Tesla Motor’s Government Income
Tesla Motors has been in the foreground of the auto industry in recent years due to its innovative all-electric cars. Many commentators exclaim these cars to be the future of automobiles. Currently, the company offers two models for purchase, but hopes to create more in order to bring Tesla more into the mainstream. Elon Musk, the company’s CEO and founder of other companies such as Paypal and SpaceX, plays an integral role. Recently, he has articulated his plan for Tesla: to grow 50% a year and obtain a valuation in 10 years of $700 billion–the current valuation of Apple, the world’s most valuable company.
Tesla will need to continue to rely on government assistance to reach this level of success.
Currently, Tesla sells their cars at a lower price than it costs to manufacture them.
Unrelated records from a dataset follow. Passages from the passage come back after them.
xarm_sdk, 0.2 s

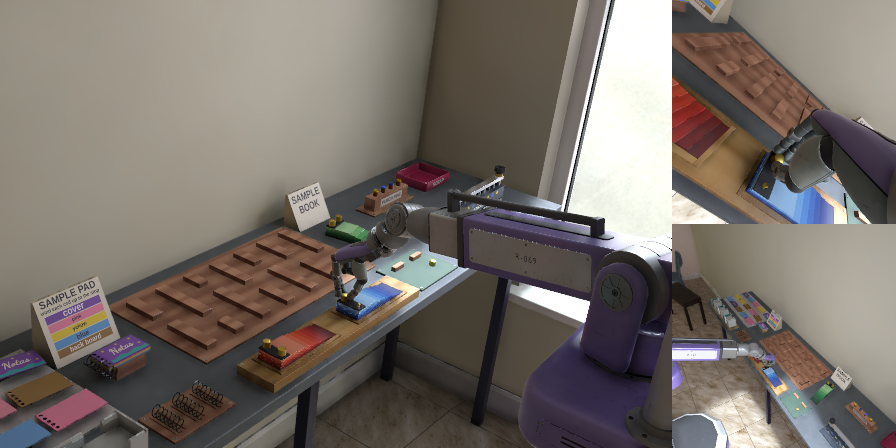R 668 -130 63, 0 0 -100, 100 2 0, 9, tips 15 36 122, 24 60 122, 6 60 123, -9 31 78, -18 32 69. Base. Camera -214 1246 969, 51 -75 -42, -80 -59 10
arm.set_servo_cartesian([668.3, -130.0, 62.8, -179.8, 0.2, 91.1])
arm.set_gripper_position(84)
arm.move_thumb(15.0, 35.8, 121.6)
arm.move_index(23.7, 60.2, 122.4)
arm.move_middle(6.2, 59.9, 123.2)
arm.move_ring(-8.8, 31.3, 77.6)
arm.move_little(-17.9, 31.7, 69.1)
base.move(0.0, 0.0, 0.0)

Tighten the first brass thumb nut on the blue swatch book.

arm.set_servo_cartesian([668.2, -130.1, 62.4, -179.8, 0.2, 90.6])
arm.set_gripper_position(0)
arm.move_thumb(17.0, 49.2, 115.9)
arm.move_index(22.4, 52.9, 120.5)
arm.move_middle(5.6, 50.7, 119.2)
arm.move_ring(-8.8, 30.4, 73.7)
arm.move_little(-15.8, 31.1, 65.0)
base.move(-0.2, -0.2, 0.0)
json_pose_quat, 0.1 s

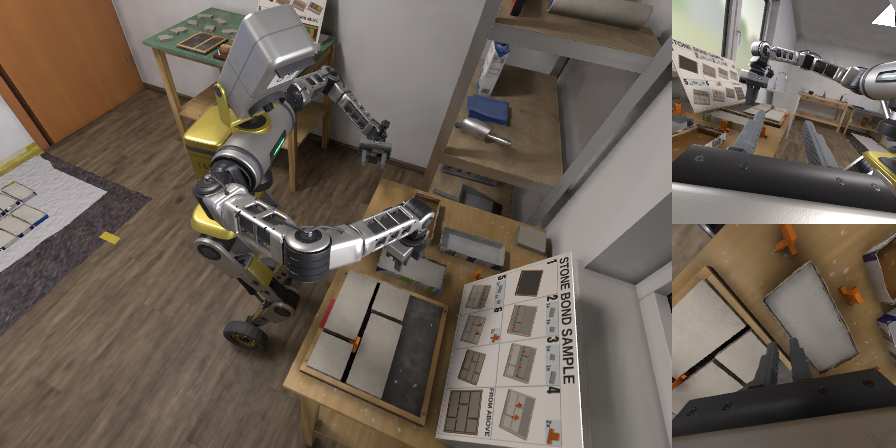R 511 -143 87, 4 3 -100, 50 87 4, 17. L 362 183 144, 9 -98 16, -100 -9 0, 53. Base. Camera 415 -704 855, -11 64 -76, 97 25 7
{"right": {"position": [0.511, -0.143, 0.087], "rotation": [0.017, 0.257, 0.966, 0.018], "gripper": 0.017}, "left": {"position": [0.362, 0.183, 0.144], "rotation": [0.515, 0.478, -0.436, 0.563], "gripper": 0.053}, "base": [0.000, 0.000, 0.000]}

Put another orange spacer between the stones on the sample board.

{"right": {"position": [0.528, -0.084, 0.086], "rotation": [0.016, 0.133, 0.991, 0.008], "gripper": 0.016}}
The company then recoups these costs through a wide array of government subsidies and tax credits, both to the company and its final product. For example, though the company lost $61.3 million in 2013 on its actual manufacturing and selling operations, they regained that, and much more, through the government dole and were able to turn a profit.
The company receives “credits” for complying with federal fuel-efficiency standards and state zero-emission (ZEV) mandates. These mandates require car companies to sell a certain amount of zero-emission automobiles every year. The Model S generates roughly $20,000 worth of ZEV credits per car sold, which then can be sold by Tesla to other car companies not able to comply with the law on their own. In 2013, while the actual sales of the cars lost $61.3 million, these ZEV credits gained the company $130 million.
Additionally, Tesla receives from some great benefits to its manufacturing operations. The state of Nevada, in attempting to lure Tesla’s operations to the state, gave the company one of the best deals ever given by a state to a manufacturing operation. Nevada exempted the company from any property taxes for ten years and sales taxes for twenty years, a value of approximately $1.1 billion. Tesla will also receive $195 million in transferable tax credits, which it can sell to other businesses within the state. Given Nevada’s lack of personal or corporate income tax, Tesla will effectively operate tax free in the state. The Nevada Energy public utility will also provide energy at a 10-30% discount to Tesla over the next eight years. Finally, these manufacturing operations will receive a 30% tax credit for building its own renewable generation. This will also most likely erase any future-federal tax liability. These types of tax credits, along with carry-forward losses, have allowed the company as whole to not pay any federal income tax since 2008.
Additionally, tax credits granted upon the sale its cars also benefit the company. The federal government provides a $7,500 kickback per electric car bought. Additionally, many states also offer benefits such as free parking, special charging rates, and HOV lane access. The company even has a website to search for benefits granted by state governments to electric car owners. Foreign nations also offer tax benefits. For example, Norway excludes electric cars from the plethora of taxes applied to internal combustion automobiles. A Tesla costs around $73,000 in the country. Without the exemptions, it would cost more than $100,000.
In the past, government intervention in the free market has encouraged research into fledgling technologies, allowing their price-point to drop and eventually allow it to be incorporated into the mainstream. Wind energy provides a success story in this respect. Due to heavy government benefits at the beginning of the industry, wind energy is now cheaper than coal power in some parts of the U.S, even without subsidies. State and federal governments obviously want to encourage battery technologies in automobiles. Evidence exists, however, that these electric cars may not even be more environmentally friendly than traditional automobiles when one accounts for their full lifecycle. Specifically, the type of generation feeding a Tesla car seems to have a large impact on the car’s environmental integrity. For example, a Tesla fed by a coal-fired generation plant may be less green than an internal combustion automobile, while a Tesla charged by nuclear generation would be greener. This is not to say the government should stop funding these types of innovations. They may, however, want to focus the criteria for their subsidies and tax credits to be based on actual decreases in emissions, rather than centering on technology-based solutions.